Figure 48: Example of outbound E-mail Action Log Entries

8.5.5 Inbound E-mail

The configuration of inbound E-mail is explained in detail in the chapters MailImporterServlet and Import E-mails. You can test your settings as follows:

Send an e-mail to the account specified in the file mail-service.xml (e.g. import@company.com). Attach the message to be imported to this “envelope” e-mail (please note that the attachment is imported by the MailImporterServlet, not the “envelope” e-mail):

Figure 49: Envelope E-Mail with attached E-Mail to be imported

Once the Workflow Controller triggers the MailImporterServlet you will see the debug output of the servlet on the console (on JBoss also in the file server.log if you set the debug option to true in mail-service.xml):

Listing 13: Debug Output of MailImporterServlet

18:42:57,779 INFO [STDOUT] DEBUG: JavaMail version 1.3.3
18:42:57,795 INFO [STDOUT] DEBUG: java.io.FileNotFoundException: D:\jdk1.4.2\jre\lib\javamail.providers
(The system cannot find the file specified)
18:42:57,795 INFO [STDOUT] DEBUG: !anyLoaded
18:42:57,795 INFO [STDOUT] DEBUG: not loading resource: /META-INF/javamail.providers
18:42:57,810 INFO [STDOUT] DEBUG: successfully loaded resource: /META-INF/javamail.default.providers
18:42:57,810 INFO [STDOUT] DEBUG: Tables of loaded providers
18:42:57,810 INFO [STDOUT] DEBUG: Providers Listed By Class Name: {
com.sun.mail.smtp.SMTPSSLTransport=javax.mail.Provider
[TRANSPORT,smtps,com.sun.mail.smtp.SMTPSSLTransport,Sun Microsystems, Inc],
com.sun.mail.smtp.SMTPTransport=javax.mail.Provider
[TRANSPORT,smtp,com.sun.mail.smtp.SMTPTransport,Sun Microsystems, Inc],
com.sun.mail.imap.IMAPSSLStore=javax.mail.Provider
[STORE,imaps,com.sun.mail.imap.IMAPSSLStore,Sun Microsystems, Inc],
com.sun.mail.pop3.POP3SSLStore=javax.mail.Provider
[STORE,pop3s,com.sun.mail.pop3.POP3SSLStore,Sun Microsystems, Inc],
com.sun.mail.imap.IMAPStore=javax.mail.Provider
[STORE,imap,com.sun.mail.imap.IMAPStore,Sun Microsystems, Inc],
com.sun.mail.pop3.POP3Store=javax.mail.Provider
[STORE,pop3,com.sun.mail.pop3.POP3Store,Sun Microsystems, Inc]}
18:42:57,810 INFO [STDOUT] DEBUG: successfully loaded resource: /META-INF/javamail.default.address.map
18:42:57,810 INFO [STDOUT] DEBUG: !anyLoaded
18:42:57,810 INFO [STDOUT] DEBUG: not loading resource: /META-INF/javamail.address.map
18:42:57,810 INFO [STDOUT] DEBUG: java.io.FileNotFoundException:
D:\jdk1.4.2\jre\lib\javamail.address.map
(The system cannot find the file specified)
18:42:57,810 INFO [STDOUT] DEBUG: setDebug: JavaMail version 1.3.3
18:42:57,826 INFO [STDOUT] DEBUG POP3: connecting to host "mail.company.com", port 995, isSSL true
18:42:58,654 INFO [STDOUT] S: +OK Dovecot ready.
18:42:58,654 INFO [STDOUT] C: USER xxxxxxxx
18:42:58,670 INFO [STDOUT] S: +OK
18:42:58,670 INFO [STDOUT] C: PASS xxxxxxxx
18:42:58,701 INFO [STDOUT] S: +OK Logged in.
18:42:58,717 INFO [STDOUT] C: STAT
18:42:58,748 INFO [STDOUT] S: +OK 1 3204
18:42:58,748 INFO [STDOUT] C: NOOP
18:42:58,779 INFO [STDOUT] S: +OK
18:42:58,842 INFO [STDOUT] C: TOP 1 0
18:42:58,889 INFO [STDOUT] S: +OK
...

If the MailImporterServlet successfully imported your test mail it will be attached to the Activity Tracker E-Mails (the MailImporterServlet creates this Activity Tracker automatically if it does not exist yet).

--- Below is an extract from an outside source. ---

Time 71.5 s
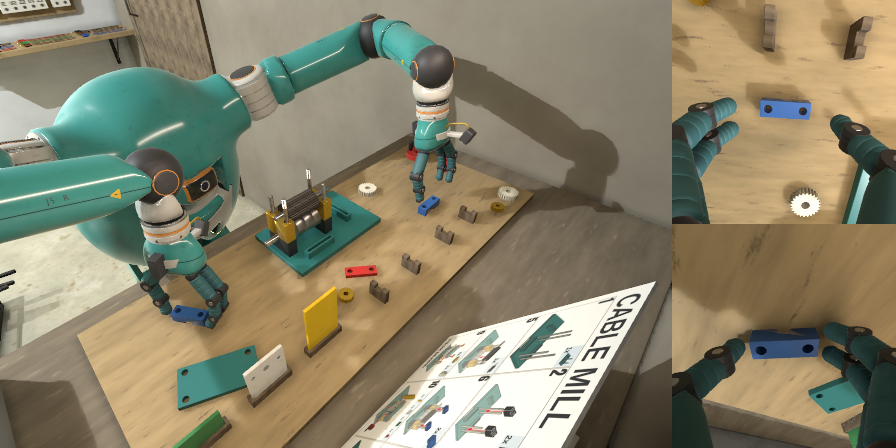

Navigate to Activities > Activity Trackers and then click on the icon of E-Mails:

Figure 50: Activity Tracker E-Mail is created automatically

By default, all imported e-mails are attached to the Activity Tracker E Mails – you should also see the successfully imported test mail in the grid Activities:

Figure 51: Activity Tracker E-Mail with newly imported e-mail

Click on the icon of the newly imported e-mail to load it into the Inspector:

Figure 52: Newly imported e-mail

The mail importer will automatically link imported e-mails with corresponding objects (if they exist in openCRX) and create various additional useful objects:

e-mail address of sender --> Sender
e-mail addresses of recipients --> Recipients
e-mail headers --> Notes
e-mail attachments --> Media

By default, the MailImporterServlet creates an Activity Creator Default E-mail Creator and an Activity Tracker E-Mails. The latter is referenced in the grid Activity Groups of the former:

Figure 53: Activity Creator Default E-mail Creator

This is the reason why newly imported e-mails are shown in the grid Activities of the Activity Tracker E-Mails.

You can easily change the contents of the grid Activity Groups so that newly imported e-mails will be attached to different Activity Tracker(s). It is also possible to create additional Activity Creators with different behavior (just make sure that these Activity Creators create Activities of type E-Mails). With the the subject line of your envelope e-mail you can indicate which Activity Creator should be used to import your e-mail. If you omit the subject line the Default E mail Creator is used.

Once the MailImporterServlet works as desired you can switch off the debugging output by adding a boolean property named “debug” (and setting it to false) to the respective grid of the MailImporterServlet.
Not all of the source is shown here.